Recently I am reading this article: https://www.topcoder.com/community/data-science/data-science-tutorials/prime-numbers-factorization-and-euler-function/

So I think "okay let's give a try on LeetCode".

In all of the test, the easiest way is to perform the modulo operation 1-by-1 to see if X divides any number:

```
//test if x is a prime
bool school(unsigned x) {
for(unsigned t = 3; t*t<=x;t+=2) if(x%t == 0)return false;
return true;
}
```

and this brings me a result with 686ms.

The first probabilistic test I tried is Fermat primality test (see https://en.wikipedia.org/wiki/Fermat_primality_test), a basic way to tell if a number "probably" a prime :

```
unsigned modulo (unsigned long long a, unsigned b, unsigned m) {
unsigned long long ret = 1;
a %= m;
while(b) {
if(b&1) ret *= a, ret %= m;
a = (a*a) %m;
b >>= 1;
}
return ret;
}
#define TRIAL 20
//test if x is 'probably' a prime
bool fermat(unsigned x) {
srand(x);
for(int j=TRIAL;j;--j) if(modulo(rand() % (x-3) + 3,x-1,x) != 1)return false;
return true;
}
```

and It gives me "wrong answers" or "runtime exceed", depending on how much runs I use. Quite expected because by its nature Fermat test is not really precise(see https://en.wikipedia.org/wiki/Fermat_primality_test#Flaw).
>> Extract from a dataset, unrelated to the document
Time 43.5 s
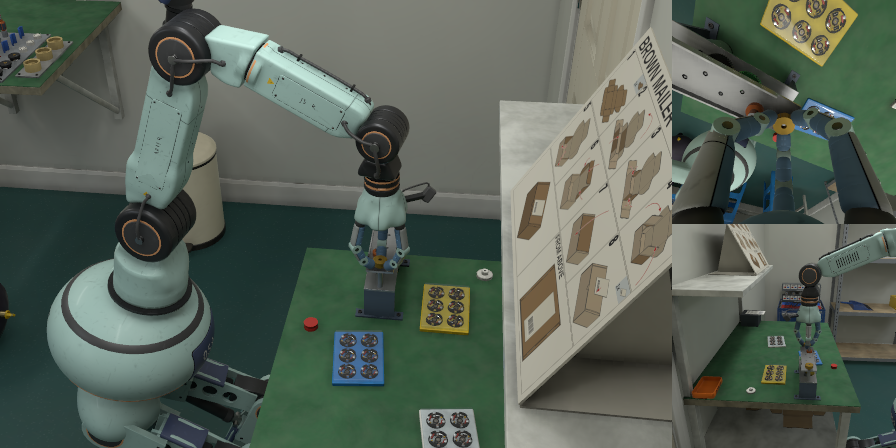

The second one I tried is Miller–Rabin primality test (see https://en.wikipedia.org/wiki/Miller–Rabin_primality_test):

```
#define TRIAL 4
//test if x is 'probably' a prime
bool miller(unsigned x) {
unsigned long long y = x-1;
while(~y&1)y>>=1;
for(int j=TRIAL;j;--j) {
unsigned long long a = rand() % (x-2) + 2, b = y;
a = modulo(a,b,x);
while(b!=x-1 && a !=1 && a != x-1) {
a= modulo(a,2,x);
b *=2;
}
if(a != x-1 && b %2 == 0) return false;
}
return true;
}
```

I used TRIAL runs as 4, and skipped test on multiples of 2,3,5,7, it gives a 736-ms result. Hmmm I was really surprised result... maybe the runtime complexity is consistent with their result: 'school' is O(sqrt(n)) but 'miller' is O(log(n)^2)??? Who can tell me how to compare them? :P

Then I used the deterministic variant: the input number is bounded by a INT_MAX, and 2,7,61 is a sufficient test set instead of random number(and you don't even know when to quit):

```
//test if x is 'definitely' a prime if x < 4,759,123,141
bool miller_deterministic(unsigned x) {
unsigned long long y = x-1;
while(~y&1)y>>=1;
const int arr[3] = {2,7,61};
for(int j = 0;j<3 && arr[j] < x;++j) {
unsigned long long a = arr[j], b = y;
a = modulo(a,b,x);
while(b!=x-1 && a !=1 && a != x-1) {
a= modulo(a,2,x);
b *=2;
}
if(a != x-1 && b %2 == 0) return false;
}
return true;
}
```

, and this version of primality test gives an result with only 540~570ms. Finally faster than the naive style by ~100ms.

So after all these stuffs, I think "price comes with quality." If you are really in need of 100% pirmality test(like in this problem), something fast like Fermat test may not what you wanna buy, or you could spend more time to fix your poor choice.

Deterministic miller is the fastest accurate primlaity test I have seen. though there might be faster ones.